Precisamente, la exposición del Museo Nacional del Teatro concluirá su recorrido con la producción de El gran mercado del mundo que estrenó el año pasado el Teatre Nacional de Catalunya con la colaboración de la Compañía Nacional de Teatro Clásico bajo la dirección de Xavier Albertí. Y cabe volver a este montaje, bendecido con una fabulosa puesta en escena (no en vano Max Glaenzel es finalista del Max al mejor diseño de espacio escénico por su trabajo en tal menester), como modélico respecto a lo que se puede y se debe hacer con Calderón en el presente. Por muchas flores que le pongamos, los autos de Calderón no son más que advertencias moralizantes en torno a las expectativas de creyentes e infieles. Y, precisamente, El gran mercado del mundo ha sido tradicionalmente poco visitado en escena porque aquí la advertencia, aunque simbólica, se expresa bien a las claras y no hay excesivos clavos ardiendo a los que agarrarse más allá del pan, pan y el vino, vino.
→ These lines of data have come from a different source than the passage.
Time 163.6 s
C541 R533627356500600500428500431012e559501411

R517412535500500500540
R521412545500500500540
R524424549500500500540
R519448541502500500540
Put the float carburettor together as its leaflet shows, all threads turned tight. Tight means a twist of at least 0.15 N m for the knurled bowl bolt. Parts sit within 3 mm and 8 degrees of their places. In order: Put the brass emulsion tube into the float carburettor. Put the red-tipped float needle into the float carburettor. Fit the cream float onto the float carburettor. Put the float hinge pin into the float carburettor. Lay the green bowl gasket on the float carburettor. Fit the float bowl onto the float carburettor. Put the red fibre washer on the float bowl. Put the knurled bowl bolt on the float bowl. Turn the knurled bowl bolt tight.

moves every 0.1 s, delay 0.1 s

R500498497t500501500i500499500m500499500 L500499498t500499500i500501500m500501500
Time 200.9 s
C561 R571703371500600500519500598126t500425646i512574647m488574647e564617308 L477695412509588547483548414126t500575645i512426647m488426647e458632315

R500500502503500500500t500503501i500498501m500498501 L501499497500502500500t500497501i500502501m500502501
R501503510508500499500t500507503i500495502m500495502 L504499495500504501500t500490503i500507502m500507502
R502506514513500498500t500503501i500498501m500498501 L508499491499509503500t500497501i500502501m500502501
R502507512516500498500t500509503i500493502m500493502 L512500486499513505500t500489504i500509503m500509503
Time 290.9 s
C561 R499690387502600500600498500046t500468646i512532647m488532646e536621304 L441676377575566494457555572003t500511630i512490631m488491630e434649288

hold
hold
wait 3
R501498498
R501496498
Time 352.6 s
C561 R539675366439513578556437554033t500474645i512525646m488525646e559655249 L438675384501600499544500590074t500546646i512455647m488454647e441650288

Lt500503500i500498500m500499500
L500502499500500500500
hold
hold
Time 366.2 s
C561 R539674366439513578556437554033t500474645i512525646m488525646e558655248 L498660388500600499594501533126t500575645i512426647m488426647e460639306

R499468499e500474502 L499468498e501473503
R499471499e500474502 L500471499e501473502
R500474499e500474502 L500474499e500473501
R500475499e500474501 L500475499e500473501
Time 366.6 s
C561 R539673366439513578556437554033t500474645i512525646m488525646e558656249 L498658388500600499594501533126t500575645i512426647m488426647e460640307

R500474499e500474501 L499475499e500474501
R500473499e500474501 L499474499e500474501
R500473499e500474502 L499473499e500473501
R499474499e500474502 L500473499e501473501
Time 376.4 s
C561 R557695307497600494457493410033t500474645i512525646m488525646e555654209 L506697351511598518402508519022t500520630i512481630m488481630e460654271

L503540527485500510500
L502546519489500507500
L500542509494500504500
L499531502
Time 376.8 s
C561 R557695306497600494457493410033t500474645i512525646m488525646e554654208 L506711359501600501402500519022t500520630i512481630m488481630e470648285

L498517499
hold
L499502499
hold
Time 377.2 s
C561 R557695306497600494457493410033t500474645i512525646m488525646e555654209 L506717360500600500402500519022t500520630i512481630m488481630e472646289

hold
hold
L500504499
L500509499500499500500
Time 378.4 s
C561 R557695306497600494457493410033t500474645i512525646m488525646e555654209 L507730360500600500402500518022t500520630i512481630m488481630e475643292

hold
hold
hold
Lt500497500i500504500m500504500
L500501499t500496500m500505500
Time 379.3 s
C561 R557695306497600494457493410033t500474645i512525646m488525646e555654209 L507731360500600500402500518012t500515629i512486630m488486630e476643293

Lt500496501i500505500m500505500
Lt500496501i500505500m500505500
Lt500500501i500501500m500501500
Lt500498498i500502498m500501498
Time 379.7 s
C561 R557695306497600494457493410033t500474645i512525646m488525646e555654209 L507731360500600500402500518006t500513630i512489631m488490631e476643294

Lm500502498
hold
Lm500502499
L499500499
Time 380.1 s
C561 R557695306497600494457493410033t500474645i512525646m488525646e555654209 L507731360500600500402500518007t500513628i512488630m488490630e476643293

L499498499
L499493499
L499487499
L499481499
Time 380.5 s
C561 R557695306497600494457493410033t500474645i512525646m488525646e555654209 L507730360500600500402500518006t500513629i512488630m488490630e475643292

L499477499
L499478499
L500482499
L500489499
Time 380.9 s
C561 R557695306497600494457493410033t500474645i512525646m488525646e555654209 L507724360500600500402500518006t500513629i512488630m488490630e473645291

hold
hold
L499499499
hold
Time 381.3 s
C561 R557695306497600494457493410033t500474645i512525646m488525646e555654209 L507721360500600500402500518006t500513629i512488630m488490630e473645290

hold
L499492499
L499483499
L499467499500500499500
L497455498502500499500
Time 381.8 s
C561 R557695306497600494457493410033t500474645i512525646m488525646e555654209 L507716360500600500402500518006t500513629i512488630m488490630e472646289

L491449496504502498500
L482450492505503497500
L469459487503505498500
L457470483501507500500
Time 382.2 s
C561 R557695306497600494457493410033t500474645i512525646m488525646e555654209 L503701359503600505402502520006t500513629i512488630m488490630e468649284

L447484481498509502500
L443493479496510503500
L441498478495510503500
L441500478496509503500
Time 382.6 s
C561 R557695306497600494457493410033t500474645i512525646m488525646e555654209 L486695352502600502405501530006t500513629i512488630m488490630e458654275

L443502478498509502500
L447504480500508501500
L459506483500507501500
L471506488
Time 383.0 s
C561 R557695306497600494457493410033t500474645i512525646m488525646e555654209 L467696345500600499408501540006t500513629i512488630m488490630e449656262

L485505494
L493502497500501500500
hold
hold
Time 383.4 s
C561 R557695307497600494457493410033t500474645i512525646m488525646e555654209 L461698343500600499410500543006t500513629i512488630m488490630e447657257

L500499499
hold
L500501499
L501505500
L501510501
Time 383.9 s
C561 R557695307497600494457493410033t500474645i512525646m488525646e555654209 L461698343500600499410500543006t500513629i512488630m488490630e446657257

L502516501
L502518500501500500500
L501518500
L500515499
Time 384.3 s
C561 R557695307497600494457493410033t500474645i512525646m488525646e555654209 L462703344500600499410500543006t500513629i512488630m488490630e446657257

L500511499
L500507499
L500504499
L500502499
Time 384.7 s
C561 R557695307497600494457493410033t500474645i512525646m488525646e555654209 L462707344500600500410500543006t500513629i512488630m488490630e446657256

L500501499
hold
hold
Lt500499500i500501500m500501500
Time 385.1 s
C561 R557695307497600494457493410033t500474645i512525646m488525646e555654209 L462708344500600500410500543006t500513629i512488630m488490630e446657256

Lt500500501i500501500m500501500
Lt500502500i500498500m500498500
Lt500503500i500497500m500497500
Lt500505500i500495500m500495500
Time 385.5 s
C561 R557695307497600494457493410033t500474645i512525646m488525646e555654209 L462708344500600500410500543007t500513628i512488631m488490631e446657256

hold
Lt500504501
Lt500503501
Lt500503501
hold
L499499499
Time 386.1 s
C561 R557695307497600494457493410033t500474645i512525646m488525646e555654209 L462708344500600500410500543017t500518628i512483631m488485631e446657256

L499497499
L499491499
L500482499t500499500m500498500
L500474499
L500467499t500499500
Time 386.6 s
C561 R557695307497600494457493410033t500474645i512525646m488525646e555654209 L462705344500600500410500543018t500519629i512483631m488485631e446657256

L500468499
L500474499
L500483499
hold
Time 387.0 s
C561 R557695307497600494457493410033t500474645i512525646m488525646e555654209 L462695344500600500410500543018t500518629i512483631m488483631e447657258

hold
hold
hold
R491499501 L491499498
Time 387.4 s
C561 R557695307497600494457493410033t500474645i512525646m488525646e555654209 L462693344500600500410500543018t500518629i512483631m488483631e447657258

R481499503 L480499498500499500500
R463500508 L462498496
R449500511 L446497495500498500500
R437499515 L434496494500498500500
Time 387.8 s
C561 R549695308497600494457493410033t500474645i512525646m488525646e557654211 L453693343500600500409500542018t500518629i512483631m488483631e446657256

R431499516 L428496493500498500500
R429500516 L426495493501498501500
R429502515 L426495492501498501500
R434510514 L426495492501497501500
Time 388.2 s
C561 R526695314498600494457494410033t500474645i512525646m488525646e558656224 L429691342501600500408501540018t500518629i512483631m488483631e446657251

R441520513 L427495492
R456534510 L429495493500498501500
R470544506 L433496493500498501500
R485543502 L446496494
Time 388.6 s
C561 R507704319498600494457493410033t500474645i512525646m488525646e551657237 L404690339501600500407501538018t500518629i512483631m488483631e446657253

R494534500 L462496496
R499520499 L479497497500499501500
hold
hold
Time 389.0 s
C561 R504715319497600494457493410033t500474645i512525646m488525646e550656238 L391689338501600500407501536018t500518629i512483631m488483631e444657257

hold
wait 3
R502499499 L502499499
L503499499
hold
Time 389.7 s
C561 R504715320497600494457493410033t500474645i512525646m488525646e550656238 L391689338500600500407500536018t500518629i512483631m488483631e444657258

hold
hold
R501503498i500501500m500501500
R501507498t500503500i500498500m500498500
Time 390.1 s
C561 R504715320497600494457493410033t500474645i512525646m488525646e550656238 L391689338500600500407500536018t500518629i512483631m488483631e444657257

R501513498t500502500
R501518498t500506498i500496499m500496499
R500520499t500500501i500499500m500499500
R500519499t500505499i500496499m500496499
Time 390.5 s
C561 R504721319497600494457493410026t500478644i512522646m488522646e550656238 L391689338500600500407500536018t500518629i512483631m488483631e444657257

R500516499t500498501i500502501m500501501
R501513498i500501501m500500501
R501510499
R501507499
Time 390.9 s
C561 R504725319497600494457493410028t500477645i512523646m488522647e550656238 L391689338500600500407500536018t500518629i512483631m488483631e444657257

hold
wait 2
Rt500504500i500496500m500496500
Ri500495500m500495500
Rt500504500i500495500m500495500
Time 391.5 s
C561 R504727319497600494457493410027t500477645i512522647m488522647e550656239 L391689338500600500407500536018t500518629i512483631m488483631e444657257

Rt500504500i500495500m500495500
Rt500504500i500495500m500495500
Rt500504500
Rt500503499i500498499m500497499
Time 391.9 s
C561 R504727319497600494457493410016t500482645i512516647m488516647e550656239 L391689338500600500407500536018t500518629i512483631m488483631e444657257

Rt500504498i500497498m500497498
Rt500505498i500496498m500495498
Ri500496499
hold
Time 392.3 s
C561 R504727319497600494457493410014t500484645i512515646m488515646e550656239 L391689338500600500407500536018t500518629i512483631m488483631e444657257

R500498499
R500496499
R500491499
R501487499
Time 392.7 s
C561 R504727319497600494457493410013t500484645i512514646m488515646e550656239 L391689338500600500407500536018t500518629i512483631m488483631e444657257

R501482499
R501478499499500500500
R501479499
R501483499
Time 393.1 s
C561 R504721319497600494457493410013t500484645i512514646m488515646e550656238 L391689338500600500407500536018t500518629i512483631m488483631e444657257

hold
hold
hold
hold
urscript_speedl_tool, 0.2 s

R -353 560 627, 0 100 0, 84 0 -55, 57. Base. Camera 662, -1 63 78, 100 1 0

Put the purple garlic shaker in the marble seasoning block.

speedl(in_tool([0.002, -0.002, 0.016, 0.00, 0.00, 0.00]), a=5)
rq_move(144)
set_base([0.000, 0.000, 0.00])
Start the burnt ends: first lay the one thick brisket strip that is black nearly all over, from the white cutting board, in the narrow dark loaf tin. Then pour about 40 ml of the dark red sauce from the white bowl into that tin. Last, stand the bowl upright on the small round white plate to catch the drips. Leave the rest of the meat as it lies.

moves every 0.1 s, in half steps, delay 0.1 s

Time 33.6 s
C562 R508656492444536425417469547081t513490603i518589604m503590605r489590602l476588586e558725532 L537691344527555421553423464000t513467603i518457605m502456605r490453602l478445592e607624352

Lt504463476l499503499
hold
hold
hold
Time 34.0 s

El gran mérito de Albertí es, precisamente, conducir el auto a una celebración de la existencia que convierte el prejuicio moral en un espejo donde cualquiera, ya sea del Barcelona o del Madrid, puede verse reflejado. Además de ser uno de los trabajos más recomendables del último teatro español, este Gran mercado
del mundo desvela que la mejor manera de meterle mano a Calderón es darle la vuelta sin que deje de ser Calderón. Semejante maniobra no es precisamente sencilla porque en el autor el tuétano barroco aparece ya destilado, un tanto relajado muy a pesar de sus no pocos tientos canallescos: puede parecer que se va a los toros con la bota y la tortilla, pero lo que nos dice Calderón es que nunca faltemos a misa. Eso sí, en la dificultad está la grandeza del reto.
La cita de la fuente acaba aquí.